Map of the world showing undersea internet cables in 2021
Data is not in the cloud. It’s in the ocean. And more than half of the undersea bandwidth is owned by Amazon, Facebook, Google, and Microsoft. (Image credit)

UI/UX

  • Anand Satyan explains why it’s important to start designing without color first. It helps you understand the structure of data and layout better and often results in cleaner, more consistent designs.
  • Brad Frost wrote about the importance of providing forms that are simple, not clever, especially if you want users to log in.
  • Nikita Prokopov tried to analyze and redesign Github’s repository page. While I don’t like the final result too much, there are a lot of great takeaways from improving existing design patterns and the user experience with simple methods.

JavaScript

CSS

  • Constructable Stylesheets is a new way of initializing an external stylesheet or set of styles in a non-blocking way.
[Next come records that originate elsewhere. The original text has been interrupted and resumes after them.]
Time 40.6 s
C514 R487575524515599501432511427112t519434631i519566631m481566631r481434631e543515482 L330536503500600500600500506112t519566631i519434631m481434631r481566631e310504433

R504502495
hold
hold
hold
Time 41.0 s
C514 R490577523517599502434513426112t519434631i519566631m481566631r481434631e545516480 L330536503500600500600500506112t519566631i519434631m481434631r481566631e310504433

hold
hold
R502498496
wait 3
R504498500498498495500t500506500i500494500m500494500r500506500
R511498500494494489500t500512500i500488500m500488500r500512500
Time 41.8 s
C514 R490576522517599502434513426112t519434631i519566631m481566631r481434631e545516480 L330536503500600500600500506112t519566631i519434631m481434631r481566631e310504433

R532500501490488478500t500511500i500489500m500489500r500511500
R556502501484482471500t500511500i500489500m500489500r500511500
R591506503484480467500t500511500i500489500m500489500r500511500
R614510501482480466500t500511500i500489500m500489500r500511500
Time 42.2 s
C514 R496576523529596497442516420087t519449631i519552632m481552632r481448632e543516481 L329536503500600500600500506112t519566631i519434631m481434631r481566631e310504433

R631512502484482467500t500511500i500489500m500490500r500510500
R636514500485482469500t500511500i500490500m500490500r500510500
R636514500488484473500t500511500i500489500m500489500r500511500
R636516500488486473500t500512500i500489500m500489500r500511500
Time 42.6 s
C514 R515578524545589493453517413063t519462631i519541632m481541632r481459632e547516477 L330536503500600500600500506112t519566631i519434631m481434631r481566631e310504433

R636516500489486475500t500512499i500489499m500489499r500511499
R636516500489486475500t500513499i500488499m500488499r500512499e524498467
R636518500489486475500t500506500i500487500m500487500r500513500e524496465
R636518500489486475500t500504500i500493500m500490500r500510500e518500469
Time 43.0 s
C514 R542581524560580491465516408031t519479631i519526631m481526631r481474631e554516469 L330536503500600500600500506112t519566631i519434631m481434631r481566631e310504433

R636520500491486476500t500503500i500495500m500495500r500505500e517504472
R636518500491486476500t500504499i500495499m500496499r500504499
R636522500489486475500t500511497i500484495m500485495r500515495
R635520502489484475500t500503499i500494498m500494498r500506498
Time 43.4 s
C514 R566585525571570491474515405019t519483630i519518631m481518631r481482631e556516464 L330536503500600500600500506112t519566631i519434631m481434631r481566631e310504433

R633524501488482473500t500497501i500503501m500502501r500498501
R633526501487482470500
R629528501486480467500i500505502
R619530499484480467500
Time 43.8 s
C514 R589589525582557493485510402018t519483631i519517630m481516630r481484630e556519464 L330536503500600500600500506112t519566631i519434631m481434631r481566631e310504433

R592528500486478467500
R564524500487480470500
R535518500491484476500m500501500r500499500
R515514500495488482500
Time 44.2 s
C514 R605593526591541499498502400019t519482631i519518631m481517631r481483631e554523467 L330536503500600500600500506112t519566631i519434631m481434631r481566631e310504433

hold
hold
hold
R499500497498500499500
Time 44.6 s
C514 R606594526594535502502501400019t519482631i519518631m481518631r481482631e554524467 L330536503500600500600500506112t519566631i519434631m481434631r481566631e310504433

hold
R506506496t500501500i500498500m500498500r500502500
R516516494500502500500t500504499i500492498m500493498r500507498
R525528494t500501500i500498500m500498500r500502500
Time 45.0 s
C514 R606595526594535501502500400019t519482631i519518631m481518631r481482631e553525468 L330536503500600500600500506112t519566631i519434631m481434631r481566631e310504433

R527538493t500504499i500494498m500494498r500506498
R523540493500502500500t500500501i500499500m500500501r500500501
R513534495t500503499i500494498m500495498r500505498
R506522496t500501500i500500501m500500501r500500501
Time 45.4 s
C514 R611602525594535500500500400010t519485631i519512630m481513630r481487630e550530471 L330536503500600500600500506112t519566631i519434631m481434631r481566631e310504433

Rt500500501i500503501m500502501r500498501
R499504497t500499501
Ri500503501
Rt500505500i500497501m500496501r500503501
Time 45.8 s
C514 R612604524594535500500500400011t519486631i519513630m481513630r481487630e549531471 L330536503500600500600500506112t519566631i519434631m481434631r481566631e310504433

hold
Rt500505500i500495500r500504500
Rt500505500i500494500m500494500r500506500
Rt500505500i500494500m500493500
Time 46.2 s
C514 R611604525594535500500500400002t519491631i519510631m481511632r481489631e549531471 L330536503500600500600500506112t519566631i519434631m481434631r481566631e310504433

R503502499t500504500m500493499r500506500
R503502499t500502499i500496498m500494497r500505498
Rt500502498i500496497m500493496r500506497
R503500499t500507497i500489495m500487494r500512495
This new approach allows us to dynamically construct stylesheets via JavaScript which is especially useful when we use it for Web Components in a ShadowDOM. The feature is available in Chrome Preview builds currently.
  • Rachel Andrew explains how we’re going to break boxes with the new CSS Fragmentation specification. With CSS Fragmentation, we can do things we used to do with float, but it’s more flexible and helps us control page breaks and other things relevant for print or eBooks.
  • This CSS-only experiment is mind-blowing. I’m seriously impressed and wouldn’t have imagined that we can do something like this with CSS today.

Security

Web Performance

Accessibility

  • Ben Robertson shares five tools we can use for automated accessibility audits. This is great because it allows us to use these tools in CIs, in regression testing (e.g., via Selenium or Chrome/Firefox headless browsers), or directly in our browsers.
  • Alex Carpenter summarized takeaways from WebAIM’s recent accessibility analysis of the top one million sites: 59% of form inputs are unlabeled and, thus, not accessible. Making them accessible for everyone wouldn’t be hard at all. It’s as easy as wrapping the input and describing it, for example like this: <label>Name<input name="name"></label> Of course, there are even better labeling practices out there, but this would already be enough to make a difference for all users of a website, not only those who rely on assistive technologies.
  • Accessibility Insights is a new platform service that provides developers with tools to analyze the accessibility of their web projects.
Cartoon cat and a laptop which is running the Accessibility Insights extension
The Accessibility Insights extension helps you spot accessibility errors and shows how to fix them. (Image credit)

Work & Life

  • How do we build trust as leaders? Claire Lew shares why business retreats and team building activities don’t matter much compared to the things that really make a difference: showing vulnerability, communicating the intent behind actions, and, finally, following through on commitments.
  • I found this article by Sahil Lavingia, the founder of Gumroad, very insightful. In it, he shares the failures, the struggles, and the bad decisions when getting Venture Capital, and why having a “normal” company is worth a thought, too, to prevent the whole thing from failing.
  • Our children are technology-focused and spend a lot of time in front of screens, playing games or watching videos. Pamela Paul advocates for letting our children get bored again.